Aggregates Equations#
aggregates.py modules
ogcore.aggregates#
Functions to compute economic aggregates.#
- ogcore.aggregates.get_B(b, p, method, preTP)[source]#
Calculate aggregate savings
\[B_{t} = \sum_{s=E}^{E+S}\sum_{j=0}^{J}\omega_{s,t}\lambda_{j}b_{j,s,t}\]- Parameters:
b (Numpy array) – savings of households
p (OG-Core Specifications object) – model parameters
method (str) – adjusts calculation dimensions based on ‘SS’ or ‘TPI’

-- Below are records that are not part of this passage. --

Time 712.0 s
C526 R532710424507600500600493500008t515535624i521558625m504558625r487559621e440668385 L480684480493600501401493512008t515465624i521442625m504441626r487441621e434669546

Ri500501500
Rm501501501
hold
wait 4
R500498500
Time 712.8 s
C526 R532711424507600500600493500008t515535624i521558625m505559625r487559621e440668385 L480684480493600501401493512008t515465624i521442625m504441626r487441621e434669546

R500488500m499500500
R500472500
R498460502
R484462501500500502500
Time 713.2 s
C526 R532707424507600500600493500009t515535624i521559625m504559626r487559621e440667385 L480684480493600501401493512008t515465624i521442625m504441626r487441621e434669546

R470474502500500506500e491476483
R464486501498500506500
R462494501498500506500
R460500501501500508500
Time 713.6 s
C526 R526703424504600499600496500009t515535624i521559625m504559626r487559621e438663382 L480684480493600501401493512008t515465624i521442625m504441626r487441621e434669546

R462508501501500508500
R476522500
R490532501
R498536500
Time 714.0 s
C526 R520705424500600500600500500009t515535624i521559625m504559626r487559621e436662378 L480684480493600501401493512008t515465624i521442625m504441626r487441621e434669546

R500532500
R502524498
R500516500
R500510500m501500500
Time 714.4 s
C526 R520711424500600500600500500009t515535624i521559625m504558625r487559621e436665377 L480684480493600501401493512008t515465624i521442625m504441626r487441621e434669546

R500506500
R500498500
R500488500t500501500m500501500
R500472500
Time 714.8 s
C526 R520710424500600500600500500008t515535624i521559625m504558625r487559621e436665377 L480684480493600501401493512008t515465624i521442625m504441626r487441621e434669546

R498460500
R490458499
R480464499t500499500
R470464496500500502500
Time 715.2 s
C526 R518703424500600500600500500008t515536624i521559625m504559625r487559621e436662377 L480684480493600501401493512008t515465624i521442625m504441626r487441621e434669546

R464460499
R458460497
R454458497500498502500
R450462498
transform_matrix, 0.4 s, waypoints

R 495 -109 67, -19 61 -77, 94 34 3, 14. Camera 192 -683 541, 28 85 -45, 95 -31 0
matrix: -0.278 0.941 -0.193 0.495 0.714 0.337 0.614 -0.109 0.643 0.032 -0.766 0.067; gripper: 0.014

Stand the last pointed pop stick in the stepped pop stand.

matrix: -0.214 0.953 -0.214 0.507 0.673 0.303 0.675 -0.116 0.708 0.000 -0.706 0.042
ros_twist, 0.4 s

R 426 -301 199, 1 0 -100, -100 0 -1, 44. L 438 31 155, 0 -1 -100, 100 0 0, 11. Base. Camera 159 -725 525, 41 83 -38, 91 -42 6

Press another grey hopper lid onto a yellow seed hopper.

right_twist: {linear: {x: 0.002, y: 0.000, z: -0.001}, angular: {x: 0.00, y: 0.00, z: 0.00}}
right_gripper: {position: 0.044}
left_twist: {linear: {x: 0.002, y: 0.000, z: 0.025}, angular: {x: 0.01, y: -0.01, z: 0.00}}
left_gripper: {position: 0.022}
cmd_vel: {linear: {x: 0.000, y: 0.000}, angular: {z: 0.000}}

preTP (bool) – whether calculation is for the pre-time path period amount of savings. If True, then need to use omega_S_preTP.
- Returns:
aggregate supply of savings
- Return type:
B (array_like)
- ogcore.aggregates.get_BQ(r, b_splus1, j, p, method, preTP)[source]#
Calculation of aggregate bequests. If use_zeta is False, then computes aggregate bequests within each lifetime income group.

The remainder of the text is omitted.